Description of problem: When gluster-blockd process crashes, the core file is generated in / dir. However, in the rhgs-container image / directory is not persistent. We should be pointing all the core files to a persistent directory, probably /var/log/glusterfs/gluster-block? Version-Release number of selected component (if applicable): gluster-block-0.2.1-18.el7rhgs.x86_64 How reproducible: always Steps to Reproduce: 1. crash gluster-blockd Actual results: core file is generated in / directory Expected results: core file should be in a persistent directory, probably /var/log/glusterfs/gluster-block Additional info:
The selected approach is that the administrator has to configure the kernel.core_pattern on the systems themselves. Because this is a system-wide configuration, it is not appropriate for CNS to configure a default (that may be different from other components). The CNS containers now should contain a /var/log/core/ directory. Administrators can take the following steps to capture cores: 1. sysctl -w kernel.core_pattern=/var/log/core/%e_%p (%e and %p are just examples, see 'man 5 core' for more options) Now the admin can copy-out the core after a segfault. 2. configure a bind-mount so that /var/log/core/ is persistent on the host With this, even if the container exits, the core stays available (probably need to change the core_pattern to include other %-options, maybe %t?). Karthick, what were the exact steps that you tried to verify the change?

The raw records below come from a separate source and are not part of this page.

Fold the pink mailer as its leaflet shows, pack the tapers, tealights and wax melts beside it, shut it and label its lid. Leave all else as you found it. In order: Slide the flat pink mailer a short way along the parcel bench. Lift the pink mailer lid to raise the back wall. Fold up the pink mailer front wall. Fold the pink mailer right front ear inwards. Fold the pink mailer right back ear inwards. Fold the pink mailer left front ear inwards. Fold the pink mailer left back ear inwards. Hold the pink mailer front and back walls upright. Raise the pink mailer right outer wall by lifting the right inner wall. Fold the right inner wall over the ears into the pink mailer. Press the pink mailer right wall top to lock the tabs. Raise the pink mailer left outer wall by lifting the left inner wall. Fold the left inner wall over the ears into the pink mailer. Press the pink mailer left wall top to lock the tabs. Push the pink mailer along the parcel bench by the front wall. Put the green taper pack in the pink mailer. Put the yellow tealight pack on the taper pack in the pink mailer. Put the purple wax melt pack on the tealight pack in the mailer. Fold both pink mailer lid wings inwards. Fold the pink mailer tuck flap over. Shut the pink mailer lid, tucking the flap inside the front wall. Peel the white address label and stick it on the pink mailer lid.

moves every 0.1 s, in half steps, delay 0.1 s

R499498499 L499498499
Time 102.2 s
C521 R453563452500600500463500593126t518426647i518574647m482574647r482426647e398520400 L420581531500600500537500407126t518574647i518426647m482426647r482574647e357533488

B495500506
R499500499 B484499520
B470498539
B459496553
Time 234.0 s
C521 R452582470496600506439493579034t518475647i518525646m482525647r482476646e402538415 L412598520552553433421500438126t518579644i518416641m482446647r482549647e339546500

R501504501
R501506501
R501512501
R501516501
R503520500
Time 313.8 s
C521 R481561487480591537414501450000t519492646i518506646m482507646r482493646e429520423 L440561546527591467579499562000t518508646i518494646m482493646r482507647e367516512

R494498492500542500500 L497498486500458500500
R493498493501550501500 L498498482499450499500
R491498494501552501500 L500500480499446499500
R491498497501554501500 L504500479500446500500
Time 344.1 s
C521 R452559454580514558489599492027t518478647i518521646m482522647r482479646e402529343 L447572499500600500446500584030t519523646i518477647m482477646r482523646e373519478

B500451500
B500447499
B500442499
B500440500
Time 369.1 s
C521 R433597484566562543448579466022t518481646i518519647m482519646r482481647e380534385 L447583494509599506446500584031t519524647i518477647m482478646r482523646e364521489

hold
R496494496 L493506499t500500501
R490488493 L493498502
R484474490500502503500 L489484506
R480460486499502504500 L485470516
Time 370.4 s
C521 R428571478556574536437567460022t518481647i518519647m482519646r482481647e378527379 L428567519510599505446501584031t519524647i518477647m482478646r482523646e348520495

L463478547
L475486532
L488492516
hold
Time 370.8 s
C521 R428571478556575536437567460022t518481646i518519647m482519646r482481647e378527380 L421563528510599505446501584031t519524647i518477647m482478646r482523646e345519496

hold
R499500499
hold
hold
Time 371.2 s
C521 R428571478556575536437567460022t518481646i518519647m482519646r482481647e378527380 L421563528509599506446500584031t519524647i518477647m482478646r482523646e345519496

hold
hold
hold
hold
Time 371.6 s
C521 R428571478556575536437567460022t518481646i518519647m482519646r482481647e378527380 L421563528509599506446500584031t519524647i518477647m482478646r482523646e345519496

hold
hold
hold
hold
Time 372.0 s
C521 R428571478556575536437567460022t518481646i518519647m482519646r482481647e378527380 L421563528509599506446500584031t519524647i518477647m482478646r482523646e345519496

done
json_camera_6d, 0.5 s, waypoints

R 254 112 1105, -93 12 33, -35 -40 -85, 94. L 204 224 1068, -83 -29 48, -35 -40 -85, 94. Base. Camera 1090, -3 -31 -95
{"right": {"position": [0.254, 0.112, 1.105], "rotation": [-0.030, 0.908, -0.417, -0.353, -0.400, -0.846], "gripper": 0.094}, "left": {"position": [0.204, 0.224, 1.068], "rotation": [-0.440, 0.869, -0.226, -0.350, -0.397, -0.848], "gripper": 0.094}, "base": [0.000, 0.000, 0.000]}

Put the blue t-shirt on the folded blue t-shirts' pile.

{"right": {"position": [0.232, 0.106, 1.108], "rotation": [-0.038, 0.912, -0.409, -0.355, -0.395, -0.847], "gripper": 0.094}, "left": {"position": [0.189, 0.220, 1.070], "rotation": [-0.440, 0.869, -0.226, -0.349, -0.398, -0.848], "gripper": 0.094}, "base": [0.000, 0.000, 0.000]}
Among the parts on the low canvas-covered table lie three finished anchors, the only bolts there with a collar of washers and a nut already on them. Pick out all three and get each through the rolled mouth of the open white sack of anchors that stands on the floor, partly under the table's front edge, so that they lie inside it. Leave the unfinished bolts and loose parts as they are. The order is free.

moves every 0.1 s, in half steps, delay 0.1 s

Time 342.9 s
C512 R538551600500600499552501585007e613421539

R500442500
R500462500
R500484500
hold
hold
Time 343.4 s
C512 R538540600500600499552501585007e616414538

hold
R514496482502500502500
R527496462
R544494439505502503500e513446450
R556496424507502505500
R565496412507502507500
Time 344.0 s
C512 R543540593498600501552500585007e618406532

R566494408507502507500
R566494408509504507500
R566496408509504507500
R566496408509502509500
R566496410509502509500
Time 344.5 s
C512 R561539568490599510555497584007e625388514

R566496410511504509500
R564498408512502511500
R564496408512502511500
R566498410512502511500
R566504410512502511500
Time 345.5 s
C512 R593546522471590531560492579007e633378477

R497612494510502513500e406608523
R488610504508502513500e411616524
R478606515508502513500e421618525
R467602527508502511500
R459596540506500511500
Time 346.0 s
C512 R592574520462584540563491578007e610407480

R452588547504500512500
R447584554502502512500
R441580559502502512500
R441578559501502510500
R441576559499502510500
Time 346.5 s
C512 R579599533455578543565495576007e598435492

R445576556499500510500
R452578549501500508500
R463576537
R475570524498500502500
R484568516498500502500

(In reply to Niels de Vos from comment #16) > The selected approach is that the administrator has to configure the > kernel.core_pattern on the systems themselves. Because this is a system-wide > configuration, it is not appropriate for CNS to configure a default (that > may be different from other components). > > The CNS containers now should contain a /var/log/core/ directory. > Administrators can take the following steps to capture cores: > > 1. sysctl -w kernel.core_pattern=/var/log/core/%e_%p > (%e and %p are just examples, see 'man 5 core' for more options) > > Now the admin can copy-out the core after a segfault. > > 2. configure a bind-mount so that /var/log/core/ is persistent on the host > Is this directory not bind mounted by default? I don't see so in the latest rhgs-server-container image. > With this, even if the container exits, the core stays available (probably > need to change the core_pattern to include other %-options, maybe %t?). > > > Karthick, what were the exact steps that you tried to verify the change? What is the fix that we are providing as part of this bug? Is it just the /var/log/core/ directory that is being created within the container? and rest would be configuration changes that we are suggesting? I believe we should at least provide a fix with automatic bind mounting of /var/log/core/ directory. Finally, the information on configuring how to configure core needs to be documented or our document should point to an existing document.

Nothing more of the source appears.